Data Check Rules
# Introduction
Data Check Rules allow administrators to identify records that do not comply with expected data quality criteria. Each rule specifies a target entity, a query to identify records of interest, and an optional condition for advanced validation logic.
When a rule is executed, it generates a set of log records representing failed validations. These logs can be reviewed, manually resolved, or serve as the basis for further automated actions.
# Entity Definitions
# Data Check Rule (talxis_datacheckrule
)
Display Name | Logical Name | Description |
---|---|---|
Name | talxis_name | Name of the rule, typically includes its purpose or target field. |
Entity Name | talxis_entityname | Logical name of the entity to which the rule applies. |
Filter Query | talxis_query | FetchXML query identifying relevant records. |
Condition (Function) | talxis_conditionid | Optional reference to a PowerFx-based function used for more advanced logic. |
Description | talxis_description | Optional explanation of what the rule validates or checks. |
# Data Check Log (talxis_datachecklog
)
Display Name | Logical Name | Description |
---|---|---|
Data Record | talxis_datarecordid | Polymorphic lookup to the affected record. |
Data Check Rule | talxis_ruleid | Reference to the rule that created this log. |
Status (Reason) | statuscode | Current processing status (see table below). |
# Status Values
Code | Status Name | Meaning |
---|---|---|
742070000 | Evaluation | Awaiting result of condition evaluation. |
742070001 | Pending | Condition passed or not defined, needs user attention. |
742070002 | Checked | Confirmed by user, optionally after manual correction. |
742070003 | Cancelled | Condition evaluated to false. |
742070004 | Error | Error occurred during evaluation. |
# Rule Execution
Rules can be triggered in two ways:
# 1. Automatically
- As part of a broader processing pipeline (e.g., after data import).

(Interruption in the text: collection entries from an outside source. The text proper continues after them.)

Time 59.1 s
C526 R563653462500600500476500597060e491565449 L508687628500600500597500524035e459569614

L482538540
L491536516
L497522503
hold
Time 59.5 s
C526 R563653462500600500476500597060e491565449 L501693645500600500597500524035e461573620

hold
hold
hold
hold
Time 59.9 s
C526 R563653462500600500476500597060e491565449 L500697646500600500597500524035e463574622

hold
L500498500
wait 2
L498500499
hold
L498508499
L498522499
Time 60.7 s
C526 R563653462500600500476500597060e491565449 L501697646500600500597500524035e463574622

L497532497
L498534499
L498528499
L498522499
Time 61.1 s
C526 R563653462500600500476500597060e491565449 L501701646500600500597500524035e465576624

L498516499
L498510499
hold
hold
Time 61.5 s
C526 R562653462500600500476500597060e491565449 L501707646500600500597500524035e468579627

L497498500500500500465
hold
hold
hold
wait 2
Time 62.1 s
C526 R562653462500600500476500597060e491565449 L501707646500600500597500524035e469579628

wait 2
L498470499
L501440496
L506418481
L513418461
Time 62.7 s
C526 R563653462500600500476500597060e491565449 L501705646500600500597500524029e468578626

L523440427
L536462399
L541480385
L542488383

- System filters rules by entity name and runs them on newly imported data.
⚠️ This applies only to Albert VAT App. See User Guide (opens new window) to get more info.
# 2. Manually
- Rules can be run on demand from the admin UI.

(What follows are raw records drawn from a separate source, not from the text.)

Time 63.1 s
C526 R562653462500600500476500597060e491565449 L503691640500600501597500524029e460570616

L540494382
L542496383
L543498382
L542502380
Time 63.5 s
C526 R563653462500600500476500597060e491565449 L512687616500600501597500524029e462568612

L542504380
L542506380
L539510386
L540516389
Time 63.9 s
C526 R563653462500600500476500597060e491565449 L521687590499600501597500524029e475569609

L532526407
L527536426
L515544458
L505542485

- The "Run Rule" button is available in the grid view of active rules.
Each rule execution creates one or more log entries in talxis_datachecklog
, depending on the number of matching records.
# PowerFx Conditions
Rules may include an optional condition defined in a PowerFx-based Custom API (a Function). This enables scenarios that FetchXML cannot support, such as:
- Calculations
- Multi-entity logic
- Value comparisons
# Requirements
- Input:
RecordId
(string) - Output:
Result
(boolean)
Example function body:
{
Result:
LookUp('Invoice Lines','Line ID' = GUID(RecordId)).Amount > 1000
}
2
3
4
If the condition returns true
, a log entry is marked for review.
If false
, the statuscode
is set to cancelled
.
# Manual Resolution
Users can resolve check logs via the following options:
- Mark as Checked: Indicates that the data is acceptable despite the check failure.
- Perform Correction: Launches a dialog to apply a correction directly to the source record. This creates a related Data Transformation Log.
# Related Plugins
- ValidateCustomApiCondition – When a check rule includes a condition, this plugin executes the corresponding Function and updates the log status.
# Automation Integration
Data Check Rules can be used as part of larger workflows. Typical integration points include:
- Post-import validation
- Pre-submission data quality assurance
- Audit trail creation
Each check log entry provides a clear indication of where data failed to meet defined criteria, enabling both reactive and preventive data governance.